Certificate Authority - Writeup by AI

题目信息

来源: Bugku CTF
类别: Crypto (密码学)
考点: 椭圆曲线密码学(ECC)、非标准加密方案、私钥泄露攻击

题目描述

题目提供了一个"非正规"的椭圆曲线加密方案，包含以下文件：

p384-key.pem: 包含完整的EC私钥和公钥（使用P-384曲线）
ECC.enc: 包含加密算法描述和密文

加密算法

python 复制代码

# 1. 明文分割（flag被分为两部分）
x1 = int(codecs.encode(flag[:12],'hex'),16)  # 前12字节转为大整数
x2 = int(codecs.encode(flag[12:],'hex'),16)  # 剩余部分转为大整数
X = (x1, x2)

# 2. 随机数生成
k = randrange(1, n-1)

# 3. 计算共享点
y0 = k * generator_384  # y0是临时公钥
KPoint = k * PubKey      # KPoint是共享密钥点

# 4. 密文计算（关键！
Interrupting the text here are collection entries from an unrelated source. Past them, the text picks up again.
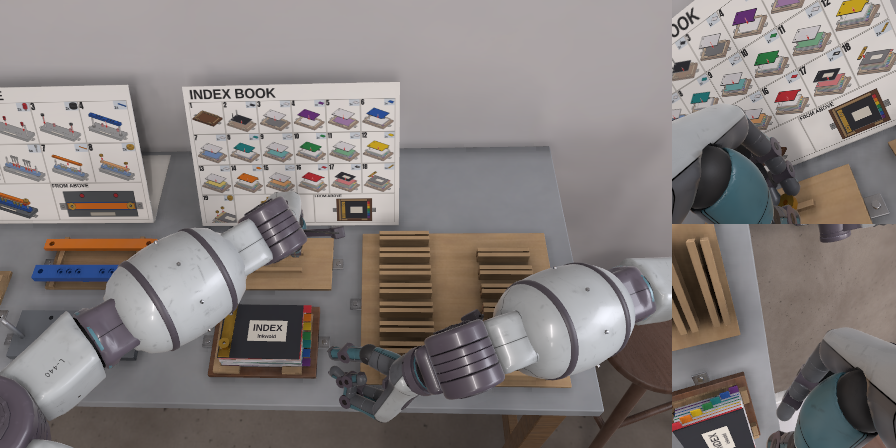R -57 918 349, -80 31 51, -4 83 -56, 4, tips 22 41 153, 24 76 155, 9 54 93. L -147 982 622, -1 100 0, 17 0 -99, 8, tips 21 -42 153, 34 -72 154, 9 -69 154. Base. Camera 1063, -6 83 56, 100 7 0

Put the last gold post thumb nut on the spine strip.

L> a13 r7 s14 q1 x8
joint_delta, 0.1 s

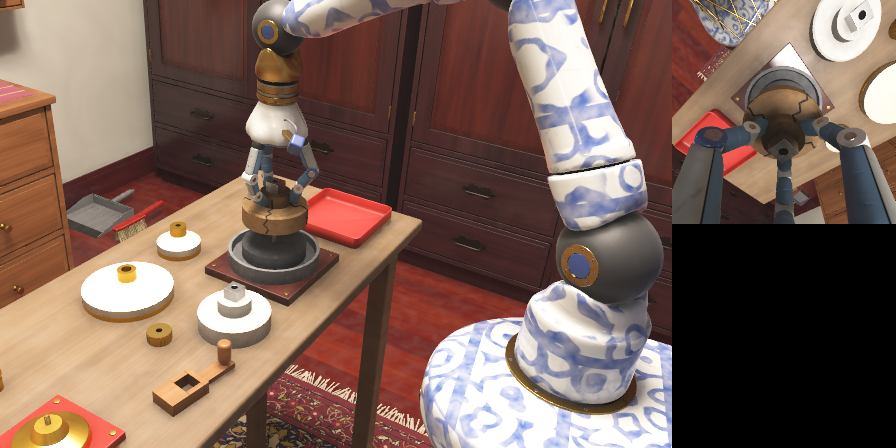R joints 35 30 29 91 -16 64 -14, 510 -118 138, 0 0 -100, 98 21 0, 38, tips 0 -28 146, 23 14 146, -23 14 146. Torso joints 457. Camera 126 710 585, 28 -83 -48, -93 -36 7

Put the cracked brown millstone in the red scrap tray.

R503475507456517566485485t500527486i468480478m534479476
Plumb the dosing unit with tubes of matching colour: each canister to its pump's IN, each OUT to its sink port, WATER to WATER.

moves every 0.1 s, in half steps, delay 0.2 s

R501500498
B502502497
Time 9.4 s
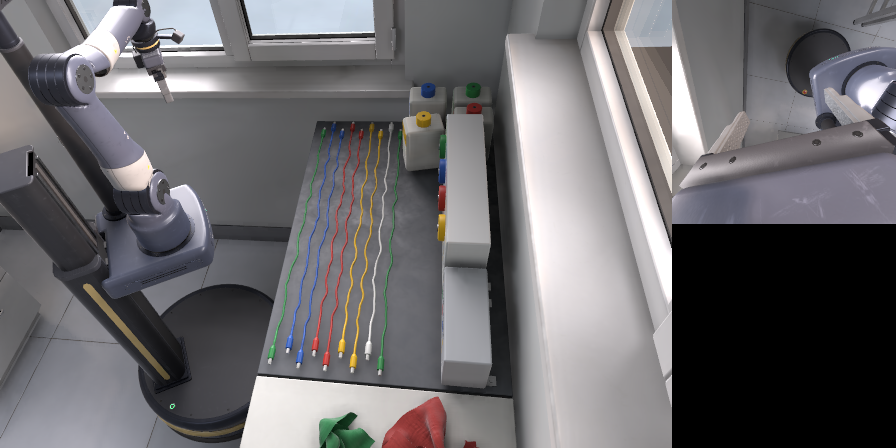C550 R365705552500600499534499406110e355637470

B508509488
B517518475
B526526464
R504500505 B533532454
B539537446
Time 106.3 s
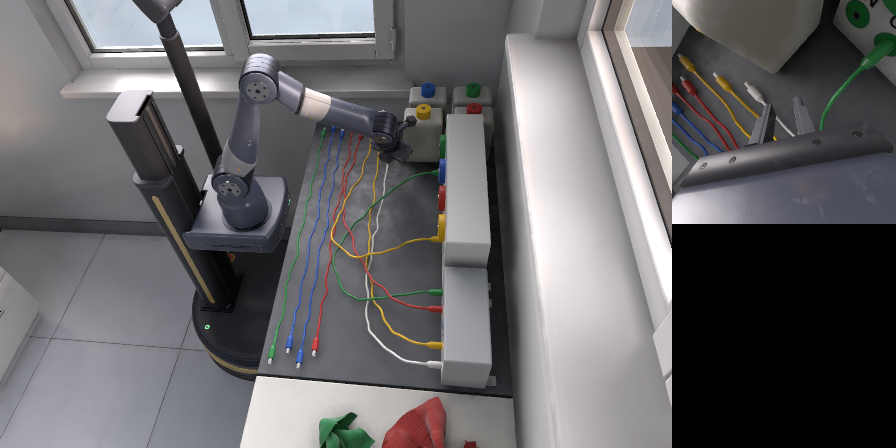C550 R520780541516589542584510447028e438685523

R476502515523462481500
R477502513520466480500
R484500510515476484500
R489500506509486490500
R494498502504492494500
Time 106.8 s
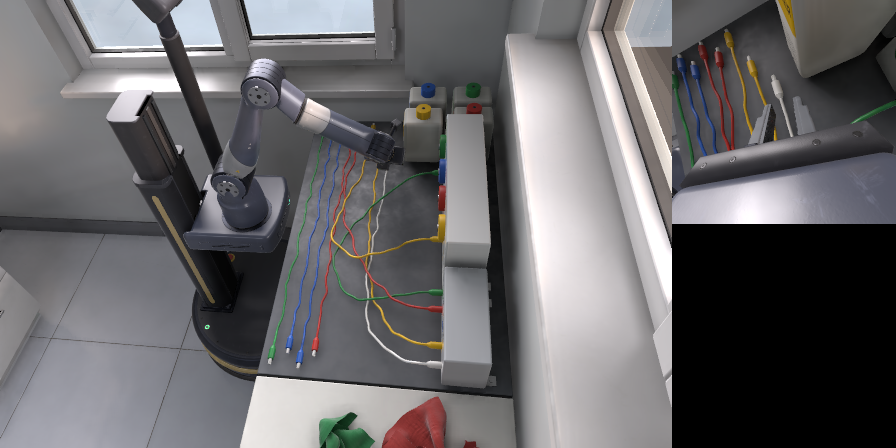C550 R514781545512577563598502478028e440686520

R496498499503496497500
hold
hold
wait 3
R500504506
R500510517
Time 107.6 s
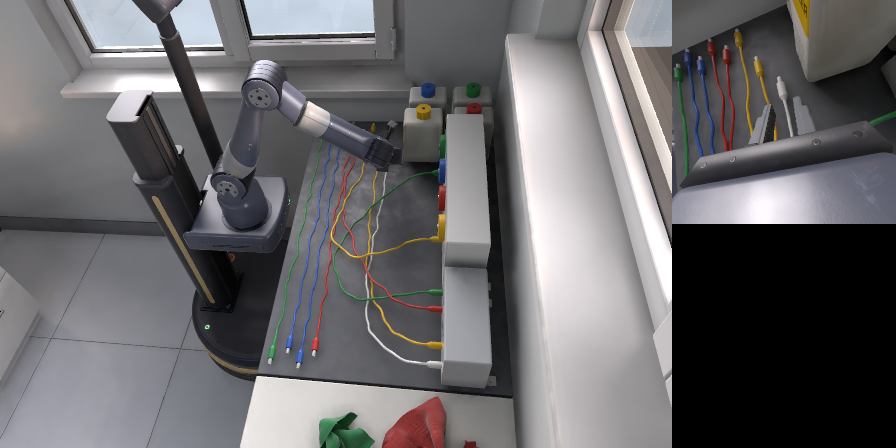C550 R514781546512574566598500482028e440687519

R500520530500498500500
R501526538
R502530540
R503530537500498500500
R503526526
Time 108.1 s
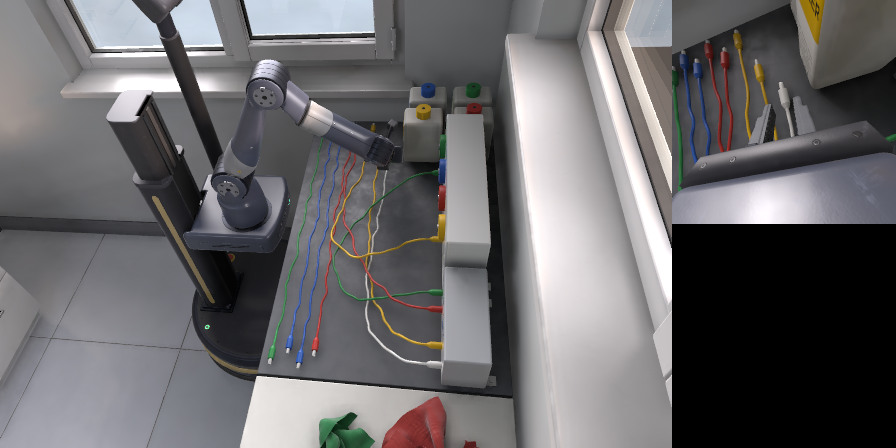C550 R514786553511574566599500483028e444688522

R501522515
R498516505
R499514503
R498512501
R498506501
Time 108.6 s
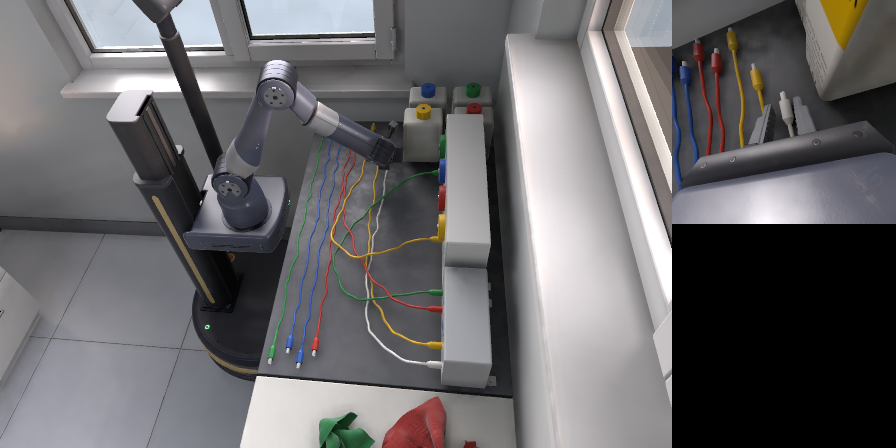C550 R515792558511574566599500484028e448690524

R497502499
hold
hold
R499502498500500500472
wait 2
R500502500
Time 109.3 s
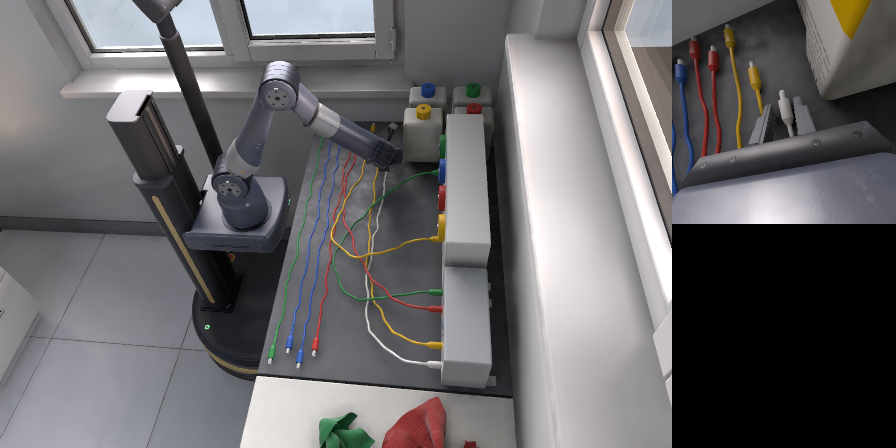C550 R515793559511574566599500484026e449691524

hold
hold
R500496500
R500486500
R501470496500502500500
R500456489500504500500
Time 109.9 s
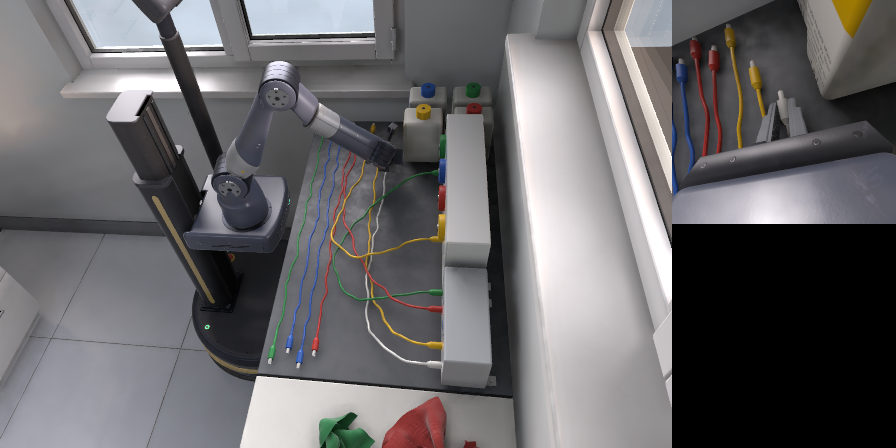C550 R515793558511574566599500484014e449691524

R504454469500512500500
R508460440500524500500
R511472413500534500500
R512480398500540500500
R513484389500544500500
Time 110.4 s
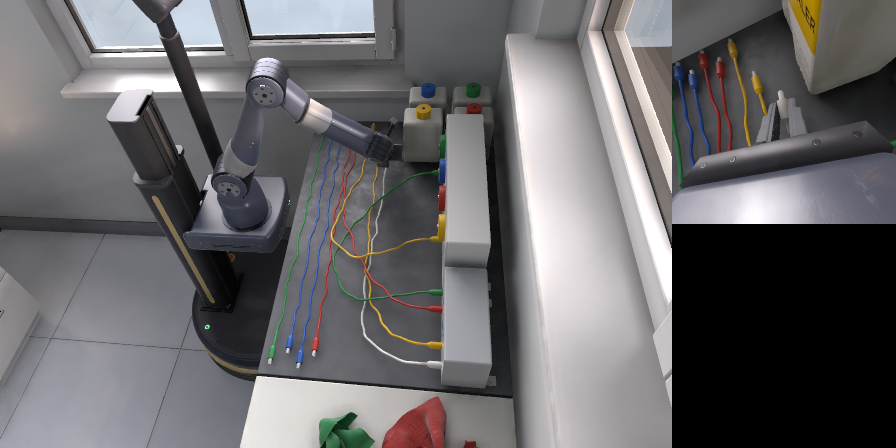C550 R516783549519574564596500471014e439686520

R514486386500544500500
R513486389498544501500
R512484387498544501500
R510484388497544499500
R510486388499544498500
）
Y = (X[0] * KPoint.x() % p, X[1] * KPoint.y() % p)

密文数据

复制代码

Y  = (34113256825339373520369275283701161541979556324226185535033938159804983053982282645600429717939710433082631730889659, 
      32053109834346133043413144503065578404362769943246011698385086926019077101042898269877084920237885778463453847609171)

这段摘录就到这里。